The paper examines the effects of iron toxicity on osteoblast functions. The scientific basis for this work comes from previous work showing patients with conditions of iron overload (as in thalassemia or hemochromatosis) have a higher incidence of osteoporosis (low bone mass) and fractures. The authors use a well characterized mouse osteoblastic cell line known as MC3T3-E1 to first carry out dose response to cytotoxicity and establish a dose response curve that is used throughout the paper (from 25 umolar to 200 umolar FAC). The MC3T3 were then exposed to different doses of FAC used to test the effects of iron (in the form of FAC) on intracellular LIP, ROS and Nox4 generation, Annexin V/PI, nuclear changes with Hoechst 33258, cell shrinkage and cell detachment. The expression of apopotisis related genes including BAX, Bcl-2 and caspace 3 all showed a dose dependent increase from iron exposures. The FAC also caused a decrease in MMP. Many of the observed changes in MC3T3-E1 outlined above could be reversed by application of NAC. While it would have been nice if an in vivo approach could be used to compliment the in vitro work described in the paper, the experiments that are shown are convincing and worth documenting. There were a number grammatical issues that are outlined as follows that the authors should review and revise in order to strengthen their presentation:
Line 137 change “certificate” to “verify”

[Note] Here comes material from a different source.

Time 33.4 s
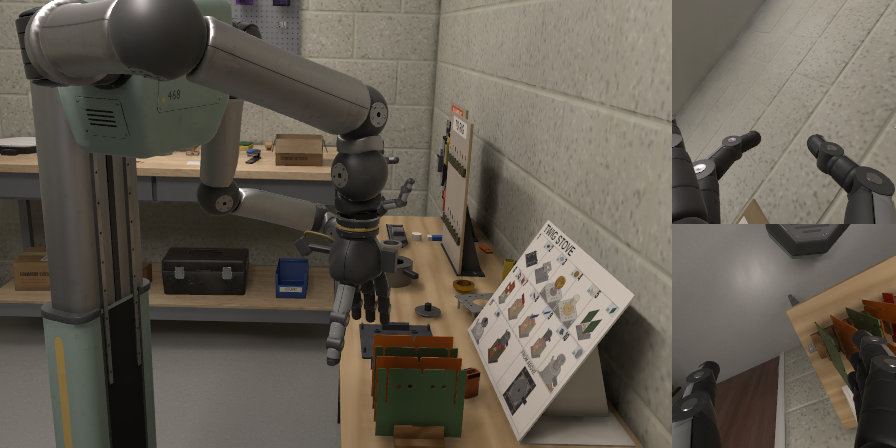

Line 141, change “two cleans” to “two rinses/washes”
Line 142, its not needed to explain that Cal Zeiss is a German company
Line 227 change “instigated” to “induced”
Line 232 remove “suffered”
Line 237, rephrase “constraining”
Line 240 and 244 change “constrain/contrained” to “reduce/reduced”

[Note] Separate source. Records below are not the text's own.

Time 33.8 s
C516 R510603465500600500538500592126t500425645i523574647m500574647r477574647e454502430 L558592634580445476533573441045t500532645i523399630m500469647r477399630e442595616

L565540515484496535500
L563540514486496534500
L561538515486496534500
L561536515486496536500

Line 262 change “researches” to “research”
Line 284 change “osteoblast dysfunction under” to “osteoblast dysfunction with”
line 304 rephrase “detrimental”
Line 317 change “leaded” to “led”
Line 318 change “were” to “was”
Overall the paper is well-written, with sufficient introduction and background information.
Tian at al sets out to investigate the effect of iron-overload on osteoblast apoptosis in a cell line in vitro. Although the study is well-designed and excecuted, there are a few additional experiments that would should be added before acceptance for publication. See below.
The data presented here is statistically sound and controlled.
1. Please provide a time course between 24 and 120 hours (48, 72, 96).
2. The authors speculate that apoptosis induced by iron in this in vitro assay may serve as an explanation for osteoporosis in chronic iron overload states. I find this a bit of a stretch. The changes seen in vitro are rather acute compared to chronic exposure to soluble iron in an in vivo setting over the course of several years. Although not perfect, a better model may be to see how chronic (4-8 weeks) addition of lower level of iron to the cell culture may effect cell survival, CFU efficiency etc.
3. It would be interesting to see how iron effects primary mesenchymal stem cell derived osteoblast survival.
4. An even more relevant experiment would be to explore the effect of iron on bone formation in vitro. Alizarin-red staining may be quantified.
4. The authors explore the role of NOX4 in iron mediated oxidative stress. Any role for dual oxidases (DUOX)?